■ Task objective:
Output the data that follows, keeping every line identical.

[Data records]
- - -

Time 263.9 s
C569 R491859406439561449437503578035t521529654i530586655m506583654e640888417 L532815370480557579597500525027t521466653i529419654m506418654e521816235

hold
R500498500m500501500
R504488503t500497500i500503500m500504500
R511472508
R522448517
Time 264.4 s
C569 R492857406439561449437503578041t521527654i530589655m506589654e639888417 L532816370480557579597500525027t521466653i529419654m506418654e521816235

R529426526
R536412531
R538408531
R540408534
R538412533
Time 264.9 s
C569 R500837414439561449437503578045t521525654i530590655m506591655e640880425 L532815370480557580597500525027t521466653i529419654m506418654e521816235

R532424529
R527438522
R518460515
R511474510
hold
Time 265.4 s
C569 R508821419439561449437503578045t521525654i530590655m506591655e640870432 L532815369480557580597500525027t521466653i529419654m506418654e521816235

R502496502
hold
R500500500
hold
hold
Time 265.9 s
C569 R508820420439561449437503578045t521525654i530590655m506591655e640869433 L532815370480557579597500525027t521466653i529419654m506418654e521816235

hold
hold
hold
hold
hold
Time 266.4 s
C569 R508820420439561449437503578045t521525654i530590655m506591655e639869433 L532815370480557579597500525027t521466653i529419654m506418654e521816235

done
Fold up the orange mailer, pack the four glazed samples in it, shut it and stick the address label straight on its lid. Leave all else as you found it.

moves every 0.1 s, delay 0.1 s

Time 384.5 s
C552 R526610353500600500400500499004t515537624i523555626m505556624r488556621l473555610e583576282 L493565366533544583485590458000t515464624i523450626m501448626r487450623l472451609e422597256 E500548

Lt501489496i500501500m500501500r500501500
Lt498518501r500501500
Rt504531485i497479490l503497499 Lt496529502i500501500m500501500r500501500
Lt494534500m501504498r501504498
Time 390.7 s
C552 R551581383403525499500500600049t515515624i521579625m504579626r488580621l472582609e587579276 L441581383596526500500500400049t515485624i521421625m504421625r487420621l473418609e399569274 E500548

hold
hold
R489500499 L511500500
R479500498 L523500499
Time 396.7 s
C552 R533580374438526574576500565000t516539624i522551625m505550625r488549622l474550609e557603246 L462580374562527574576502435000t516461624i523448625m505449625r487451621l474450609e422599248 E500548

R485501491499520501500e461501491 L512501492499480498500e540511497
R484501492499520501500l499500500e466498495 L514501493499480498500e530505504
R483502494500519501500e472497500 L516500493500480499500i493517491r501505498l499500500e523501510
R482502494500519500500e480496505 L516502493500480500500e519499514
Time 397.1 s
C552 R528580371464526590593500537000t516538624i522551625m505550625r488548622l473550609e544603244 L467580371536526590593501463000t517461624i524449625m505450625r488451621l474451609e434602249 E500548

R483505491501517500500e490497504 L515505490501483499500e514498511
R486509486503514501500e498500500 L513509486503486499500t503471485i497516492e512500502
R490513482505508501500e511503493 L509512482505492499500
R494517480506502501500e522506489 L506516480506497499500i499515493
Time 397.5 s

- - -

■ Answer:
Time 263.9 s
C569 R491859406439561449437503578035t521529654i530586655m506583654e640888417 L532815370480557579597500525027t521466653i529419654m506418654e521816235

hold
R500498500m500501500
R504488503t500497500i500503500m500504500
R511472508
R522448517
Time 264.4 s
C569 R492857406439561449437503578041t521527654i530589655m506589654e639888417 L532816370480557579597500525027t521466653i529419654m506418654e521816235

R529426526
R536412531
R538408531
R540408534
R538412533
Time 264.9 s
C569 R500837414439561449437503578045t521525654i530590655m506591655e640880425 L532815370480557580597500525027t521466653i529419654m506418654e521816235

R532424529
R527438522
R518460515
R511474510
hold
Time 265.4 s
C569 R508821419439561449437503578045t521525654i530590655m506591655e640870432 L532815369480557580597500525027t521466653i529419654m506418654e521816235

R502496502
hold
R500500500
hold
hold
Time 265.9 s
C569 R508820420439561449437503578045t521525654i530590655m506591655e640869433 L532815370480557579597500525027t521466653i529419654m506418654e521816235

hold
hold
hold
hold
hold
Time 266.4 s
C569 R508820420439561449437503578045t521525654i530590655m506591655e639869433 L532815370480557579597500525027t521466653i529419654m506418654e521816235

done
Fold up the orange mailer, pack the four glazed samples in it, shut it and stick the address label straight on its lid. Leave all else as you found it.

moves every 0.1 s, delay 0.1 s

Time 384.5 s
C552 R526610353500600500400500499004t515537624i523555626m505556624r488556621l473555610e583576282 L493565366533544583485590458000t515464624i523450626m501448626r487450623l472451609e422597256 E500548

Lt501489496i500501500m500501500r500501500
Lt498518501r500501500
Rt504531485i497479490l503497499 Lt496529502i500501500m500501500r500501500
Lt494534500m501504498r501504498
Time 390.7 s
C552 R551581383403525499500500600049t515515624i521579625m504579626r488580621l472582609e587579276 L441581383596526500500500400049t515485624i521421625m504421625r487420621l473418609e399569274 E500548

hold
hold
R489500499 L511500500
R479500498 L523500499
Time 396.7 s
C552 R533580374438526574576500565000t516539624i522551625m505550625r488549622l474550609e557603246 L462580374562527574576502435000t516461624i523448625m505449625r487451621l474450609e422599248 E500548

R485501491499520501500e461501491 L512501492499480498500e540511497
R484501492499520501500l499500500e466498495 L514501493499480498500e530505504
R483502494500519501500e472497500 L516500493500480499500i493517491r501505498l499500500e523501510
R482502494500519500500e480496505 L516502493500480500500e519499514
Time 397.1 s
C552 R528580371464526590593500537000t516538624i522551625m505550625r488548622l473550609e544603244 L467580371536526590593501463000t517461624i524449625m505450625r488451621l474451609e434602249 E500548

R483505491501517500500e490497504 L515505490501483499500e514498511
R486509486503514501500e498500500 L513509486503486499500t503471485i497516492e512500502
R490513482505508501500e511503493 L509512482505492499500
R494517480506502501500e522506489 L506516480506497499500i499515493
Time 397.5 s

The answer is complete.